Yesterday the weather was perfect and I worked in the garden the entire day. My aching muscles are the proof. After a long time of feeling pregnant sick it felt so good to work hard.

The chartreuse green of the new leaves and the wonderful smell of earth and new growth bring me alive. Thank you God for the gift of spring.

Monday, May 02, 2005

scrap quilting

I love scrap quilts. God seems to piece together little scraps from here and there to create something bigger. A la this blog.

Chris Fossum has written a book with a subtitle something like this: "What if God designed your marriage to make you holy instead of happy." I'm intrigued! I get hung up on the word "holy". Too many old church connotations. So for my purposes today for the word holy I want to think of it in terms of wholeness, restoration, or becoming fully human, fully Christ-like. So with that in mind, what if everything in my life is God designed to bring about my growth, my restoration instead of just pleasing me or blessing me? So much to think about. So many places to apply this. This is patch #1.
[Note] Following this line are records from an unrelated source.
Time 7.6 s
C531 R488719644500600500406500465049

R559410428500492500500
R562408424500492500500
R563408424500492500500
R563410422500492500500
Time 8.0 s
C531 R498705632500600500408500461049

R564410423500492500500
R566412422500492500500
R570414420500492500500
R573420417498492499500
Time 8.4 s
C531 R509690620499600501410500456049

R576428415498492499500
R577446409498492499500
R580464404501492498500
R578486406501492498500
For patch #2 I'm thinking about something pastor dave johnson said yesterday. We are currently talking about the gifts of the Spirit. One category of gifts is the office gifts. This gift is a person. A person given by God to the church for the purpose of equipping the saints for service. The authority the person holds is given by God, not self claimed authority nor given by position or other men. I kept thinking of Jesus while he was talking about this gift/office. Jesus was given to us by God. His authority was from God. And he came to lead and to serve and to show us how to live.
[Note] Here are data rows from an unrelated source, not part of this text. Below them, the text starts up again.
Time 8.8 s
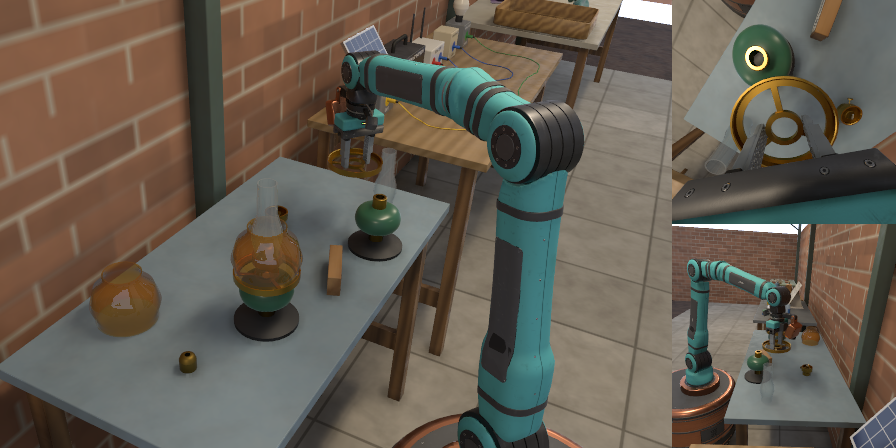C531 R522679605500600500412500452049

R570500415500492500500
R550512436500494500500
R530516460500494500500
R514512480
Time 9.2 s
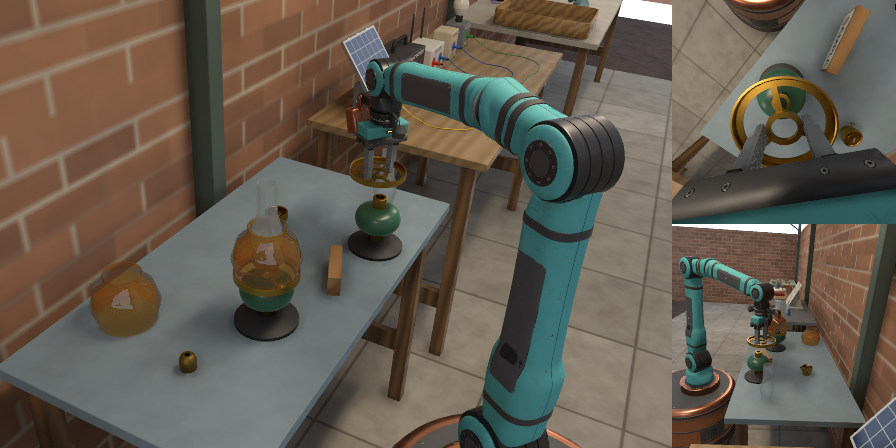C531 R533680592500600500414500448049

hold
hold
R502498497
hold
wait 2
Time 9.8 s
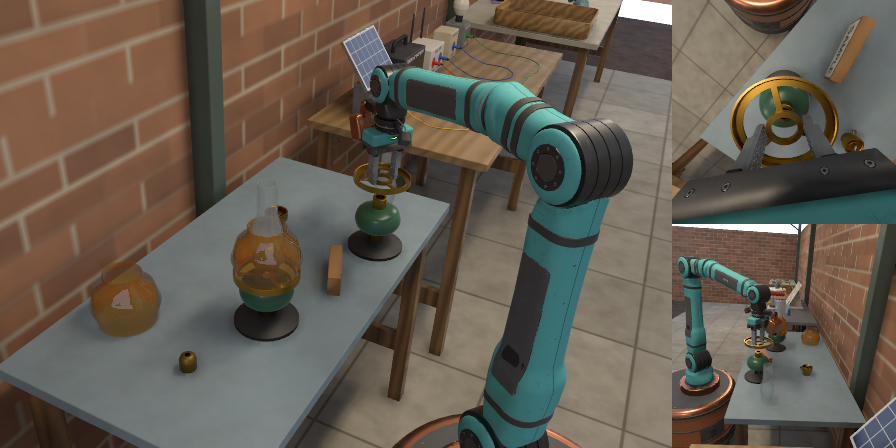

Patch #3 is really just a new patch made by combining patch #1 and #2. What if this pregnancy and this new baby aren't (just) for my blessing, for my happiness? What if this is all designed to make me whole? What if this sickness, this enlarging, this birthing are given to draw me into deeper dependence? What if that sweet new baby and those harsh, draining first few months aren't opposed to one another? What if both of them are given for my restoration? What if the baby isn't given to me, but instead I am given as a gift to the baby? Am I given the authority, the office of parenthood by God for the purpose of equipping these small saints for service, for life with God. Maybe I'm given to lead, to serve and to show them how to live.

Pete, my man, gleaned this quote from Jim Wallace of Sojourners off of a radio broadcast not long ago. "Your vocation is where your gift meets the crushing needs of the world." (Every time I read this I feel the need to pause for a minute of silence.) Sometimes as I look at the crushing needs of the world I want to throw my hands up in despair and say, "It's just too big! What can I do that would even matter?" But the other side of this coin is so hopeful. I don't have to do it all. We are the body. We, each of us, have a gift to give. I can give my gift.

Right now my world in a lot of ways is rather small. I'm a stay at home mom taking care of this home and these little people. But any of you who have cared for brand new people or little people know that their needs at times become crushing. I am in need of the Spirit's gifting. I think God might think this office is really important. I am so grateful that my God is lavish in his gift giving.